Nicholas blinked at him.  “Ask?”

 

“For help.  Or for what you need.”  Danny cocked his head.  “Or…for what you want?”

 

Nicholas looked away, his face flaming again.  “I don’t know what you mean.”

 

“You came back for me – not to beat the bad guys, not because you ‘had a job to do’.  You came back for me.”  Danny tipped Nicholas’s chin back up so he could look into his eyes.  “Partners, you said.  But I’m wonderin’ if that’s all.  Because you stayed in Sandford – the middle of nowhere – for me.  Didn’t you?”

 

Nicholas swallowed hard, wincing when it hurt.  But he couldn’t lie, not to Danny, not about this.  “Yes.”     

 

“Yeah.” Danny put one hand on his chest, over his heart – over the scar – and leaned in very close. “I love you too, Nicholas Angel.

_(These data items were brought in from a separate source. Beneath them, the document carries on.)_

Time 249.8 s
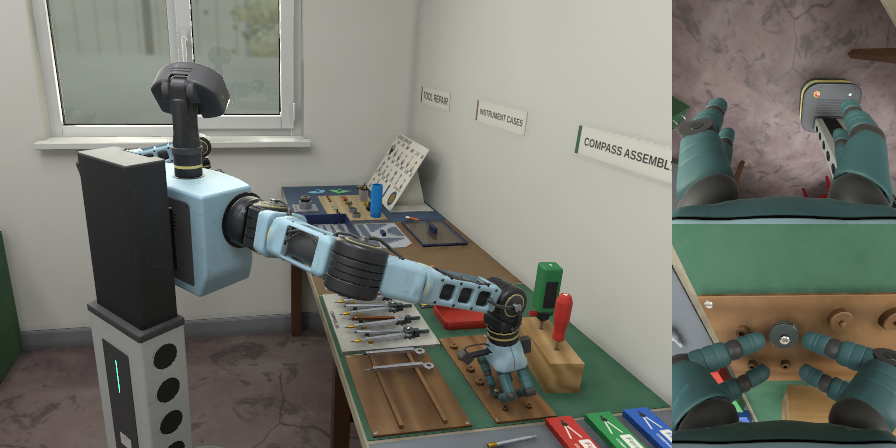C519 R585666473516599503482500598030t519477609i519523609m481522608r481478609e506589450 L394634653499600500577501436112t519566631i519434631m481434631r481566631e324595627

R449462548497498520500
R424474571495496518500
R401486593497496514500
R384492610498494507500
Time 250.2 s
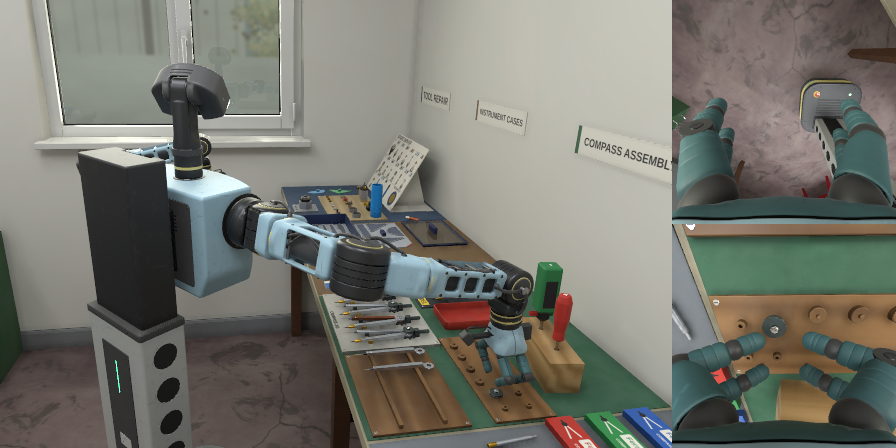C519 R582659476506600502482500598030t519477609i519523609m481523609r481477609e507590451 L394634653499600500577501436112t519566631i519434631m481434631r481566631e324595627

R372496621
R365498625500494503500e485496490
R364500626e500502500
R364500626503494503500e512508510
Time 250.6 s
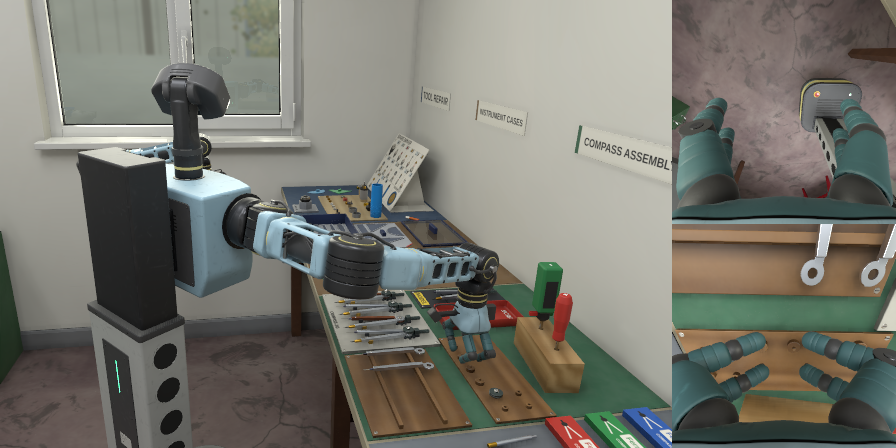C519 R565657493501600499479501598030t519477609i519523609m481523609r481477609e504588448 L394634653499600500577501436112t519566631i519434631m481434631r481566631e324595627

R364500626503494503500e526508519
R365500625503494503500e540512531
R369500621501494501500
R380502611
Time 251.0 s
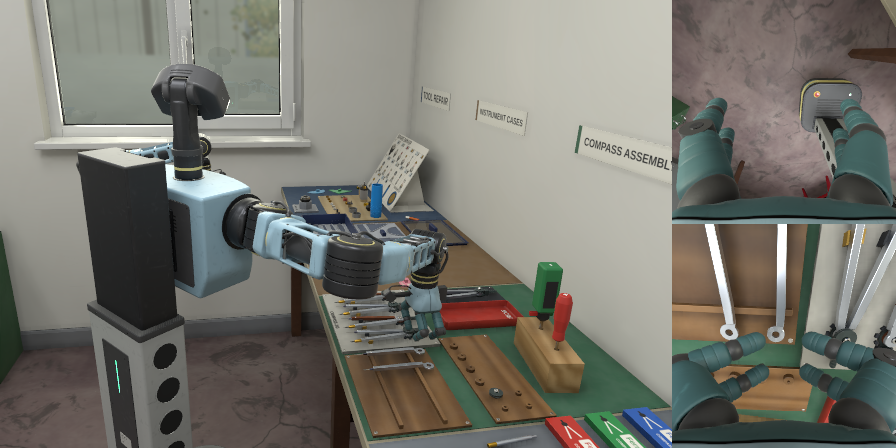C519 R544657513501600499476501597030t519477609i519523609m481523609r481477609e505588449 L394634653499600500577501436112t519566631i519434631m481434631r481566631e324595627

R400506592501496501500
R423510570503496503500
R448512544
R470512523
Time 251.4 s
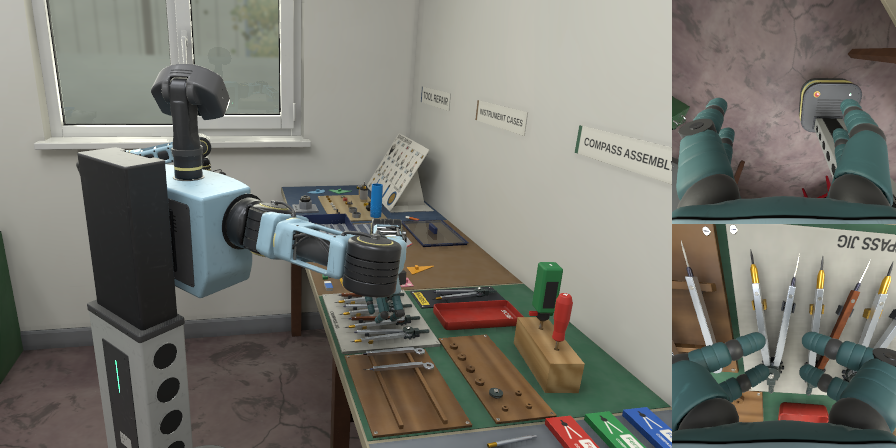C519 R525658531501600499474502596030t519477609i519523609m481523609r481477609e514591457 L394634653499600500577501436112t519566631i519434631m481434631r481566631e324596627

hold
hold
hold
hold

I’ve known it since the night this happened, the night I realized you were more important to me than Dad or the whole fuckin’ town of Sandford…or my bein’ a cop. I’ve known it since I jumped in front of Tom Weaver’s gun for you, ‘cause I realized I’d rather die myself than watch you die. You got that?” Nicholas nodded, his brown eyes wide and starting to look wet around the edges. “Good. If you weren’t still so sick I’d kiss you right now – I’d kiss you so hard you’d shut off for an hour. But since I don’t really want the bloody flu back…” He kissed Nicholas on the forehead and then looked him in the eye again. “No more hidin’, not from me, okay? Promise.”

 

Slowly, Nicholas nodded. “I…I promise.” He made a face. “But at work…”

 

“At work, we’re just partners. You’re the Inspector.” Danny smiled at him. “Ain’t a lie, we are that. Just at home, we’re also somethin’ more.”

 

The other man looked more than a little stunned. “It’s that simple?”

 

“Yeah, it is.” Danny ruffled his hair affectionately, then sat back up and straightened the blankets back out. He retrieved the glass of red juice and held it out again. “Now have some more juice, ‘cause the doctor said you need lots of fluids…and ‘cause it turns me on watchin’ you suck on the straw.”

 

Nicholas blushed. “Danny! That is…that is highly inappropriate.”

 

But he still drank the juice. Through the straw.